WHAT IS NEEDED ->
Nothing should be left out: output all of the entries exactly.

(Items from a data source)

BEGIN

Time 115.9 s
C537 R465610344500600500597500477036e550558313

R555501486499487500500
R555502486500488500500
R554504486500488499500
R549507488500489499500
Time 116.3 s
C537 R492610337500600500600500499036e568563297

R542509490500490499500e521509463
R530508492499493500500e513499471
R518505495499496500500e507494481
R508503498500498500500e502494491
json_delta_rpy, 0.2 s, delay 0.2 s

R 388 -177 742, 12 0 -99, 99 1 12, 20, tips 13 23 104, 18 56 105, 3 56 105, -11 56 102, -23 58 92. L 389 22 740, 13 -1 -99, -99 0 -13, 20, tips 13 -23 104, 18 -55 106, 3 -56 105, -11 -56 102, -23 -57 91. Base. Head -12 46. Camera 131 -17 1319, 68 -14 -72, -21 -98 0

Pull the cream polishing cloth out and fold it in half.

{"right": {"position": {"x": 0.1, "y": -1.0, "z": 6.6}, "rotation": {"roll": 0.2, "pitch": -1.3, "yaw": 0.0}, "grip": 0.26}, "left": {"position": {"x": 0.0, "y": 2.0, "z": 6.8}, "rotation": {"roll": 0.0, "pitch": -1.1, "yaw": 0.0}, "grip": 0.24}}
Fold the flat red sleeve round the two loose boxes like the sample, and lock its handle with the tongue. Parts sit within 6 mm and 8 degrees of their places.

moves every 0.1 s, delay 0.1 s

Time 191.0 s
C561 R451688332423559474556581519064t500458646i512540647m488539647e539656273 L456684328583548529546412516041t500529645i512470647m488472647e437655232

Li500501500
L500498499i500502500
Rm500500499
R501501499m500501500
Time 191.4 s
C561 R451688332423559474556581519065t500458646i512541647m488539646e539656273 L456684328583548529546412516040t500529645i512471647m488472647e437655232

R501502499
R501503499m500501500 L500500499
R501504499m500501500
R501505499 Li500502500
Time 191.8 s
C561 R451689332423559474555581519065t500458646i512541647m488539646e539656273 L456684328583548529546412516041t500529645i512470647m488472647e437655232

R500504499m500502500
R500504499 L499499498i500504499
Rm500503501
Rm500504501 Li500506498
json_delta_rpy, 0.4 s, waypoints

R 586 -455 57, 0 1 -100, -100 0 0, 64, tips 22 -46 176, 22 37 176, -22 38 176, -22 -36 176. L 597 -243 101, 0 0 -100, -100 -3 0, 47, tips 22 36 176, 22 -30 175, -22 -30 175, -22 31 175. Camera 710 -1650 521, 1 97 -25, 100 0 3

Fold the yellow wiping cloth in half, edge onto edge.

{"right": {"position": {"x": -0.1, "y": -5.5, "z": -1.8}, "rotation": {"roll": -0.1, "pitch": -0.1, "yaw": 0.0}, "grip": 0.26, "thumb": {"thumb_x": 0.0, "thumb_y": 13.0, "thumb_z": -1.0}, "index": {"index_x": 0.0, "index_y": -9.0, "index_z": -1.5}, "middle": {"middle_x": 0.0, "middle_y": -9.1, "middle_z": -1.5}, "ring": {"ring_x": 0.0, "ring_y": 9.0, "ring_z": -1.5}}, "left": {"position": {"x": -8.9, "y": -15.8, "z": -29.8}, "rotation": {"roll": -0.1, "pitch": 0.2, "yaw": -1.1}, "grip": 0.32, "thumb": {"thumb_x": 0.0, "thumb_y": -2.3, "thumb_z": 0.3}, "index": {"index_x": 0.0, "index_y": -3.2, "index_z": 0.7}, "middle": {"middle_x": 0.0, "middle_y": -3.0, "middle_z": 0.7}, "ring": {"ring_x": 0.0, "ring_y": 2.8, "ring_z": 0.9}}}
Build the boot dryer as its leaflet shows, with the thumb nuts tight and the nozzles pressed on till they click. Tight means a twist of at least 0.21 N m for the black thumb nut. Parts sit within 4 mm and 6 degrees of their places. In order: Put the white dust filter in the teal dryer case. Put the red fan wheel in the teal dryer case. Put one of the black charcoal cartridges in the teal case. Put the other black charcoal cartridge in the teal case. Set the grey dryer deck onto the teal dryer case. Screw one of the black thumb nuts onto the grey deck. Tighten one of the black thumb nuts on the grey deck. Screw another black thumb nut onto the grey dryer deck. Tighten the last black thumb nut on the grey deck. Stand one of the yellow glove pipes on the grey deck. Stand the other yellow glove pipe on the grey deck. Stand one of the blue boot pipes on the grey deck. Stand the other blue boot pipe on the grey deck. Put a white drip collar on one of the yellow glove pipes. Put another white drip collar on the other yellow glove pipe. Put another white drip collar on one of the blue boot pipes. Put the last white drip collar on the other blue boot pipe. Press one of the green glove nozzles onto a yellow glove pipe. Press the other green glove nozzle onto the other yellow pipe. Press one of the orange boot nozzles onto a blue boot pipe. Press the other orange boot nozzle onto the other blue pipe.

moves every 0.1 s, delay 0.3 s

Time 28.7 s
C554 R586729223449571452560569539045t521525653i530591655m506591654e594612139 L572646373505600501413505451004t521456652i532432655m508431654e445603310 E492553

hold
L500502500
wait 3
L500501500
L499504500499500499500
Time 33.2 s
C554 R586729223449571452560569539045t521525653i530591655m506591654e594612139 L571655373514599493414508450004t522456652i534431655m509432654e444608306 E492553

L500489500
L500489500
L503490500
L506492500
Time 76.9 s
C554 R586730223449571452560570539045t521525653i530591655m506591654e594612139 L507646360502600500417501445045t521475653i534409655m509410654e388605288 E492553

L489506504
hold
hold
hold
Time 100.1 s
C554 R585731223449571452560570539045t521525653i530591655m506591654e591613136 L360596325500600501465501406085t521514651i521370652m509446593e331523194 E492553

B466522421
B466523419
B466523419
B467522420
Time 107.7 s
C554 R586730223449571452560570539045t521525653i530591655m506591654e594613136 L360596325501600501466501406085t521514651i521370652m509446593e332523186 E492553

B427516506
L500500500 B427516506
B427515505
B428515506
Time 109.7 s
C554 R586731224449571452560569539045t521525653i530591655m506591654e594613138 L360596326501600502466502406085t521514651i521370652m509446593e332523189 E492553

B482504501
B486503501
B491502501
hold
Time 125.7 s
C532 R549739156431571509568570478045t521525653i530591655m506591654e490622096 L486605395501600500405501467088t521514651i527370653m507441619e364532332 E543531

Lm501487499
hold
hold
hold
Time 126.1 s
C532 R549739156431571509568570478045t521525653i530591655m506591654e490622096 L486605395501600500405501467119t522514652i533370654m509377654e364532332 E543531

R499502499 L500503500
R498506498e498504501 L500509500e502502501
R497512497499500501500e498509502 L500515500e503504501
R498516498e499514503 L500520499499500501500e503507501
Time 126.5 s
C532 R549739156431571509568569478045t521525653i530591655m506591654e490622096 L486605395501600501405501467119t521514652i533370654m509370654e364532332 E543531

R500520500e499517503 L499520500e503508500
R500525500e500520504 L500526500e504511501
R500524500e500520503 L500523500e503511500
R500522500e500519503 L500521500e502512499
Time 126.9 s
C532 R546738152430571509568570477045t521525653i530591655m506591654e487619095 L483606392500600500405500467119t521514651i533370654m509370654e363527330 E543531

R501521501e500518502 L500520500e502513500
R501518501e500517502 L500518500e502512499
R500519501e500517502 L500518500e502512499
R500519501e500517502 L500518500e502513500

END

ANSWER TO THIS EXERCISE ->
Time 115.9 s
C537 R465610344500600500597500477036e550558313

R555501486499487500500
R555502486500488500500
R554504486500488499500
R549507488500489499500
Time 116.3 s
C537 R492610337500600500600500499036e568563297

R542509490500490499500e521509463
R530508492499493500500e513499471
R518505495499496500500e507494481
R508503498500498500500e502494491
json_delta_rpy, 0.2 s, delay 0.2 s

R 388 -177 742, 12 0 -99, 99 1 12, 20, tips 13 23 104, 18 56 105, 3 56 105, -11 56 102, -23 58 92. L 389 22 740, 13 -1 -99, -99 0 -13, 20, tips 13 -23 104, 18 -55 106, 3 -56 105, -11 -56 102, -23 -57 91. Base. Head -12 46. Camera 131 -17 1319, 68 -14 -72, -21 -98 0

Pull the cream polishing cloth out and fold it in half.

{"right": {"position": {"x": 0.1, "y": -1.0, "z": 6.6}, "rotation": {"roll": 0.2, "pitch": -1.3, "yaw": 0.0}, "grip": 0.26}, "left": {"position": {"x": 0.0, "y": 2.0, "z": 6.8}, "rotation": {"roll": 0.0, "pitch": -1.1, "yaw": 0.0}, "grip": 0.24}}
Fold the flat red sleeve round the two loose boxes like the sample, and lock its handle with the tongue. Parts sit within 6 mm and 8 degrees of their places.

moves every 0.1 s, delay 0.1 s

Time 191.0 s
C561 R451688332423559474556581519064t500458646i512540647m488539647e539656273 L456684328583548529546412516041t500529645i512470647m488472647e437655232

Li500501500
L500498499i500502500
Rm500500499
R501501499m500501500
Time 191.4 s
C561 R451688332423559474556581519065t500458646i512541647m488539646e539656273 L456684328583548529546412516040t500529645i512471647m488472647e437655232

R501502499
R501503499m500501500 L500500499
R501504499m500501500
R501505499 Li500502500
Time 191.8 s
C561 R451689332423559474555581519065t500458646i512541647m488539646e539656273 L456684328583548529546412516041t500529645i512470647m488472647e437655232

R500504499m500502500
R500504499 L499499498i500504499
Rm500503501
Rm500504501 Li500506498
json_delta_rpy, 0.4 s, waypoints

R 586 -455 57, 0 1 -100, -100 0 0, 64, tips 22 -46 176, 22 37 176, -22 38 176, -22 -36 176. L 597 -243 101, 0 0 -100, -100 -3 0, 47, tips 22 36 176, 22 -30 175, -22 -30 175, -22 31 175. Camera 710 -1650 521, 1 97 -25, 100 0 3

Fold the yellow wiping cloth in half, edge onto edge.

{"right": {"position": {"x": -0.1, "y": -5.5, "z": -1.8}, "rotation": {"roll": -0.1, "pitch": -0.1, "yaw": 0.0}, "grip": 0.26, "thumb": {"thumb_x": 0.0, "thumb_y": 13.0, "thumb_z": -1.0}, "index": {"index_x": 0.0, "index_y": -9.0, "index_z": -1.5}, "middle": {"middle_x": 0.0, "middle_y": -9.1, "middle_z": -1.5}, "ring": {"ring_x": 0.0, "ring_y": 9.0, "ring_z": -1.5}}, "left": {"position": {"x": -8.9, "y": -15.8, "z": -29.8}, "rotation": {"roll": -0.1, "pitch": 0.2, "yaw": -1.1}, "grip": 0.32, "thumb": {"thumb_x": 0.0, "thumb_y": -2.3, "thumb_z": 0.3}, "index": {"index_x": 0.0, "index_y": -3.2, "index_z": 0.7}, "middle": {"middle_x": 0.0, "middle_y": -3.0, "middle_z": 0.7}, "ring": {"ring_x": 0.0, "ring_y": 2.8, "ring_z": 0.9}}}
Build the boot dryer as its leaflet shows, with the thumb nuts tight and the nozzles pressed on till they click. Tight means a twist of at least 0.21 N m for the black thumb nut. Parts sit within 4 mm and 6 degrees of their places. In order: Put the white dust filter in the teal dryer case. Put the red fan wheel in the teal dryer case. Put one of the black charcoal cartridges in the teal case. Put the other black charcoal cartridge in the teal case. Set the grey dryer deck onto the teal dryer case. Screw one of the black thumb nuts onto the grey deck. Tighten one of the black thumb nuts on the grey deck. Screw another black thumb nut onto the grey dryer deck. Tighten the last black thumb nut on the grey deck. Stand one of the yellow glove pipes on the grey deck. Stand the other yellow glove pipe on the grey deck. Stand one of the blue boot pipes on the grey deck. Stand the other blue boot pipe on the grey deck. Put a white drip collar on one of the yellow glove pipes. Put another white drip collar on the other yellow glove pipe. Put another white drip collar on one of the blue boot pipes. Put the last white drip collar on the other blue boot pipe. Press one of the green glove nozzles onto a yellow glove pipe. Press the other green glove nozzle onto the other yellow pipe. Press one of the orange boot nozzles onto a blue boot pipe. Press the other orange boot nozzle onto the other blue pipe.

moves every 0.1 s, delay 0.3 s

Time 28.7 s
C554 R586729223449571452560569539045t521525653i530591655m506591654e594612139 L572646373505600501413505451004t521456652i532432655m508431654e445603310 E492553

hold
L500502500
wait 3
L500501500
L499504500499500499500
Time 33.2 s
C554 R586729223449571452560569539045t521525653i530591655m506591654e594612139 L571655373514599493414508450004t522456652i534431655m509432654e444608306 E492553

L500489500
L500489500
L503490500
L506492500
Time 76.9 s
C554 R586730223449571452560570539045t521525653i530591655m506591654e594612139 L507646360502600500417501445045t521475653i534409655m509410654e388605288 E492553

L489506504
hold
hold
hold
Time 100.1 s
C554 R585731223449571452560570539045t521525653i530591655m506591654e591613136 L360596325500600501465501406085t521514651i521370652m509446593e331523194 E492553

B466522421
B466523419
B466523419
B467522420
Time 107.7 s
C554 R586730223449571452560570539045t521525653i530591655m506591654e594613136 L360596325501600501466501406085t521514651i521370652m509446593e332523186 E492553

B427516506
L500500500 B427516506
B427515505
B428515506
Time 109.7 s
C554 R586731224449571452560569539045t521525653i530591655m506591654e594613138 L360596326501600502466502406085t521514651i521370652m509446593e332523189 E492553

B482504501
B486503501
B491502501
hold
Time 125.7 s
C532 R549739156431571509568570478045t521525653i530591655m506591654e490622096 L486605395501600500405501467088t521514651i527370653m507441619e364532332 E543531

Lm501487499
hold
hold
hold
Time 126.1 s
C532 R549739156431571509568570478045t521525653i530591655m506591654e490622096 L486605395501600500405501467119t522514652i533370654m509377654e364532332 E543531

R499502499 L500503500
R498506498e498504501 L500509500e502502501
R497512497499500501500e498509502 L500515500e503504501
R498516498e499514503 L500520499499500501500e503507501
Time 126.5 s
C532 R549739156431571509568569478045t521525653i530591655m506591654e490622096 L486605395501600501405501467119t521514652i533370654m509370654e364532332 E543531

R500520500e499517503 L499520500e503508500
R500525500e500520504 L500526500e504511501
R500524500e500520503 L500523500e503511500
R500522500e500519503 L500521500e502512499
Time 126.9 s
C532 R546738152430571509568570477045t521525653i530591655m506591654e487619095 L483606392500600500405500467119t521514651i533370654m509370654e363527330 E543531

R501521501e500518502 L500520500e502513500
R501518501e500517502 L500518500e502512499
R500519501e500517502 L500518500e502512499
R500519501e500517502 L500518500e502513500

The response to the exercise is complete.